Shearer’s lemma

infoTheory
Published

02 10 2023

The Shearer’s lemma (Chung et al. 1986) is concerned with a generalization of the sub-additivity of the Shannon Entropy,

\[ H(X_1, \ldots, X_N) \; \leq \; H(X_1) + \ldots + H(X_N). \]

Instead, consider an integer \(t \geq 1\) and a family \(S_1, \ldots, S_K\) of subsets of \(\{1, \ldots, N\}\) such that any index \(1 \leq n \leq N\) appears in at least \(t\) of these subsets. Note that for a subset \(S_i = \{ \alpha_1, \ldots, \alpha_{r_i}\}\) with \(\alpha_1 < \ldots < \alpha_{r_i}\) we have

\[ \begin{align} H(X_{S_i}) &\equiv H(X_{\alpha_1}, \ldots, X_{\alpha_{r_i}})\\ &= H(X_{\alpha_1}) + H(X_{\alpha_2} | X_{\alpha_1}) + \ldots + H(X_{\alpha_{r_i}} | X_{\alpha_{r_i-1}}, \ldots, X_{\alpha_1} ) \\ &\geq H(X_{\alpha_1}) + H(X_{\alpha_2} | X_{1:(\alpha_2-1)}) + \ldots + H(X_{\alpha_{r_i}} | X_{1:\alpha_{r_i}-1}). \end{align} \tag{1}\]
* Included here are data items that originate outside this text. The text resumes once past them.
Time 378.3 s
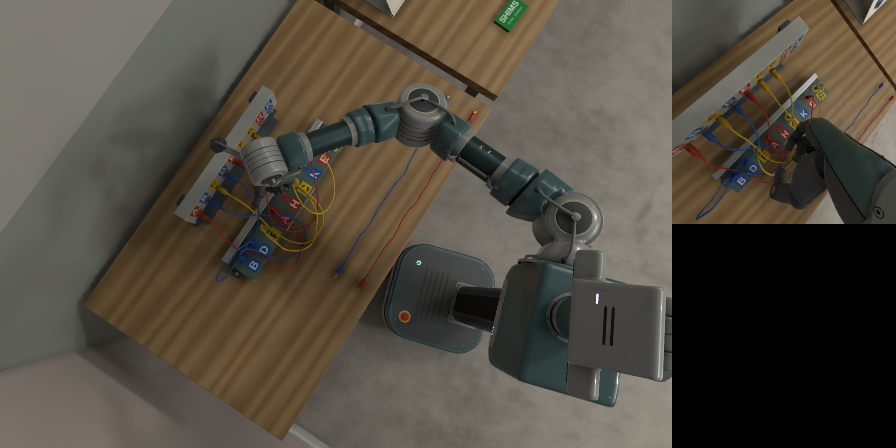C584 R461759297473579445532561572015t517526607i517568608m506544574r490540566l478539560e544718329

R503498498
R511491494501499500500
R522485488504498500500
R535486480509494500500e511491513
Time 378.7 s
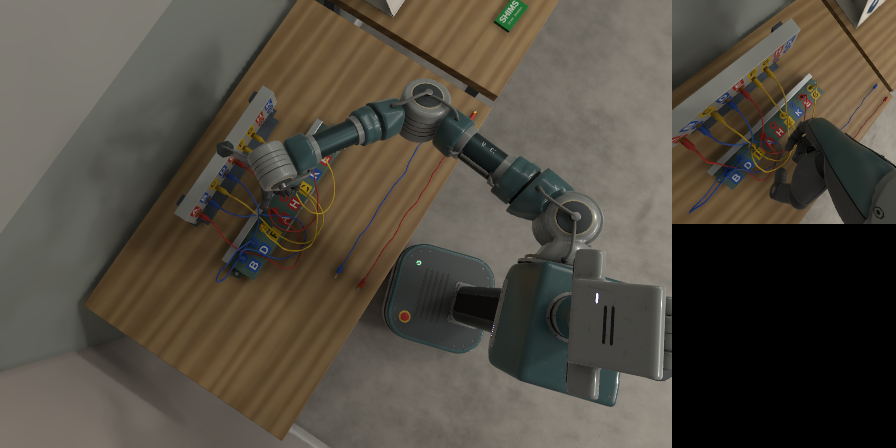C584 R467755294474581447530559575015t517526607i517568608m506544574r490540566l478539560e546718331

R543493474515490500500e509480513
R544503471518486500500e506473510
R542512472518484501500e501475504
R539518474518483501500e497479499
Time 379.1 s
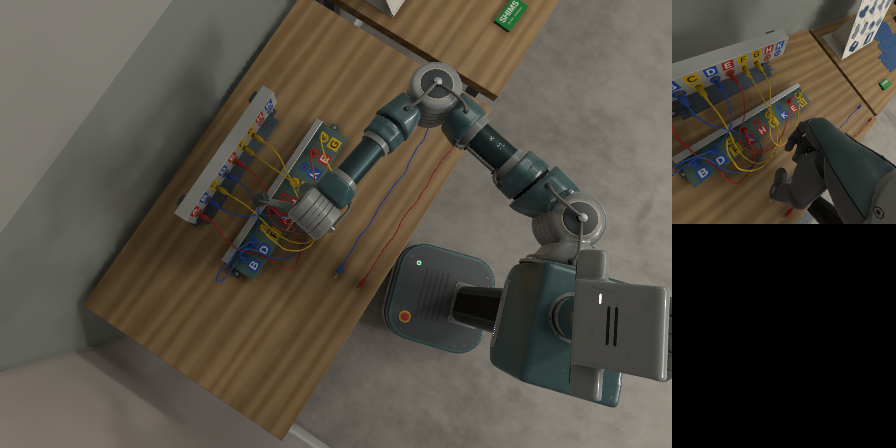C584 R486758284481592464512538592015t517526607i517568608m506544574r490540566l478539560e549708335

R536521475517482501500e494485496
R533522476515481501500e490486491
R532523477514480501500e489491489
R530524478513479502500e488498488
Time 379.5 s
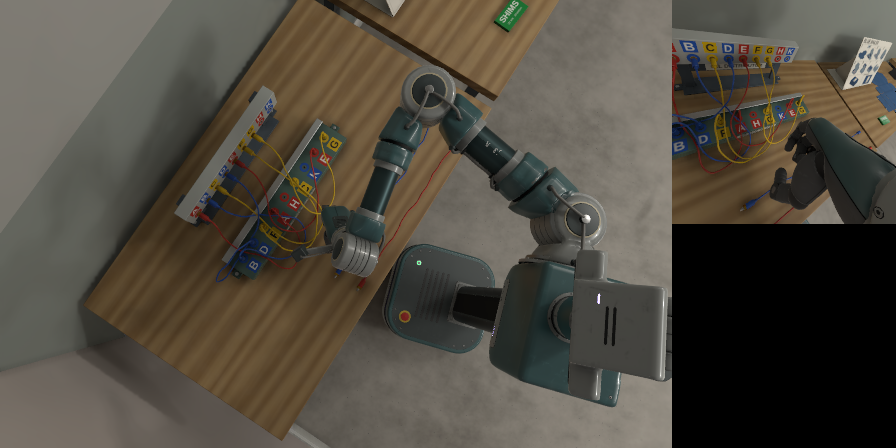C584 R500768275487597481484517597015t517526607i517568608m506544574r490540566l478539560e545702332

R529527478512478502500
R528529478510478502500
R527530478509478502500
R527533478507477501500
Since each index appears in at least \(t\) of the subsets, summing Equation 1 over all the subset \(S_i\) yields

\[ \sum_{i=1}^K H(X_{S_k}) \geq t \, \sum_{i=1}^N H(X_i \, | X_{1:(i-1)}) = t \, H(X). \]

This means that the following inequality holds,

\[ H(X) \leq \frac{1}{t} \, \sum_{k=1}^K H(X_{S_k}) \]

Indeed, the standard sub-additivity property of the entropy corresponds to the set \(S_k = [k]\) for \(1 \leq k \leq N\) and \(t=1\).

Application: projection on hyperplanes

Consider a measurable set \(A \subset \mathbb{R}^n\) and call \(A_k\) the projection of \(A\) on the hyperplane \(\{x=(x_1, \ldots, x_n) \in \mathbb{R}^n \, : \, x_k=0\}\). A Theorem of Loomis and Whitney (Loomis and Whitney 1949) states that the lebesgue measure \(|A|\) of the set \(A\) satisfies

\[ |A| \; \leq \; \prod_{k=1}^n |A_k|^{1/(n-1)}. \]

In other words, if all the projections \(A_k\) of the set \(A\) are small then, necessarily, the set \(A\) itself is small. To proceed, one can approximate this set \(A\) with the union \(A_{\varepsilon}\) of small cubes of side \(\varepsilon\) centred on \(\varepsilon\, \mathbb{Z}^n\). If one can prove the statement for \(A^{[\varepsilon]}\), the results follows from a standard approximation argument (ie. outer measure). Now, each cube can be indexed with a \(n\)-uple of integers \((x_1, \ldots, x_n) \in \mathbb{Z}^n\), and one can consider the random variable \(X=(X_1, \ldots, X_n)\) that is uniformly distributed on the set of cubes coordinates. Because \(2^{H(X)} = |A^{[\varepsilon]}| / \varepsilon^n\) and \(2^{H(X_2, \ldots, X_n)} = |A_1^{[\varepsilon]}| / \varepsilon^n\) etc…, choosing the subsets \(S_i=[1:n] \setminus \{i\}\) and \(t = (n-1)\) in Shearer’s Lemma immediately gives the conclusion.

References

Chung, Fan RK, Ronald L Graham, Peter Frankl, and James B Shearer. 1986. “Some Intersection Theorems for Ordered Sets and Graphs.” Journal of Combinatorial Theory, Series A 43 (1). Academic Press: 23–37.
Loomis, Lynn H, and Hassler Whitney. 1949. “An Inequality Related to the Isoperimetric Inequality.”